In 1972, Mitra [5] considered solutions with fixed ranks for the matrix equations $AX=B$ and $AXB=C$. In 1984, Mitra [6] gave common solutions of minimal rank of the pair of complex matrix equations $AX=C, XB=D$. In 1990, Mitra studied the minimal ranks of common solutions to the pair of matrix equations $A_{1}X_{1}B_{1}=C_{1}$ and $A_{2}X_{2}B_{2}=C_{2}$ over a general field in [7]. In 2003, Tian [8] investigated the extremal rank solutions to the complex matrix equation $AXB=C$ and gave some applications. Xiao et al. [9] in 2009 considered the symmetric minimal rank solution to equation $AX=B$. Recently, the anti-reflexive extremal rank solutions to the matrix equation $AX=B$ was derived by Xiao et al. [10].

In this paper, we consider the centro-symmetric extremal rank solutions of the matrix equation

$\begin{eqnarray}\label{firstfor} AX=B, \end{eqnarray}$

(1.1)

where $A$ and $B$ are given matrices in $R^{m\times n}$.

We also consider the matrix nearness problem

$\begin{eqnarray} \min\limits_{X\in S_{m}}\left\|X-\tilde{X}\right\|_{F}, \end{eqnarray}$

(1.2)

where $\tilde{X}$ is a given matrix in $R^{n\times n}$ and $S_{m}$ is the minimal rank solution set of eq. (1.1).

We organize this paper as follows.

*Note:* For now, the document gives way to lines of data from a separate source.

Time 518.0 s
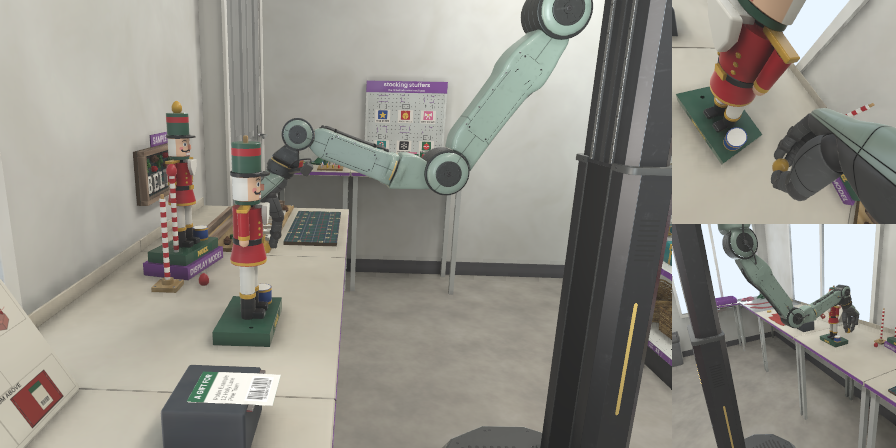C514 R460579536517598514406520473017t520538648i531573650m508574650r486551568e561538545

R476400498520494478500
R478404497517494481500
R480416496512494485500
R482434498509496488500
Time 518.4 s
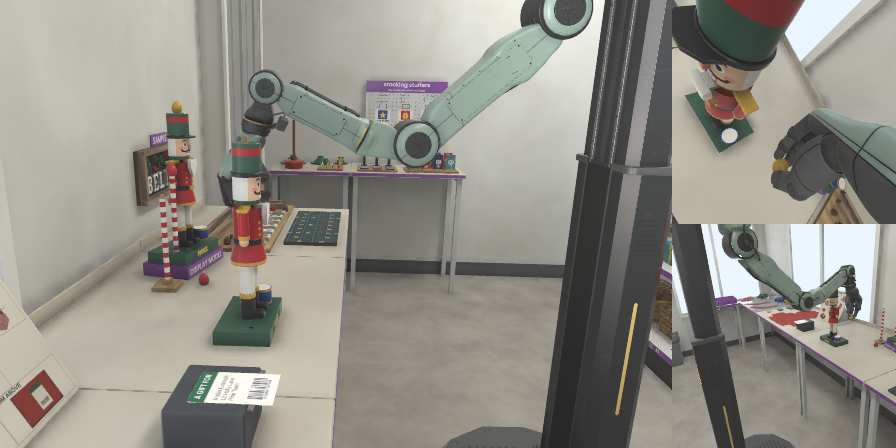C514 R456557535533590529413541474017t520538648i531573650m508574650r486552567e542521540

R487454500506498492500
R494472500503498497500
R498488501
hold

In Section 2, we first establish a representation for the centro-symmetric matrix. Then we give necessary and sufficient conditions for the existence of centro-symmetric solution to (1.1). We also give the expressions of such solutions when the solvability conditions are satisfied. We in Section 3 establish formulas of maximal and minimal ranks of centro-symmetric solutions to (1.1), and present the centro-symmetric extremal rank solutions to (1.1). We in Section 4 present the expression of the optimal approximation solution to the set of the minimal rank solution.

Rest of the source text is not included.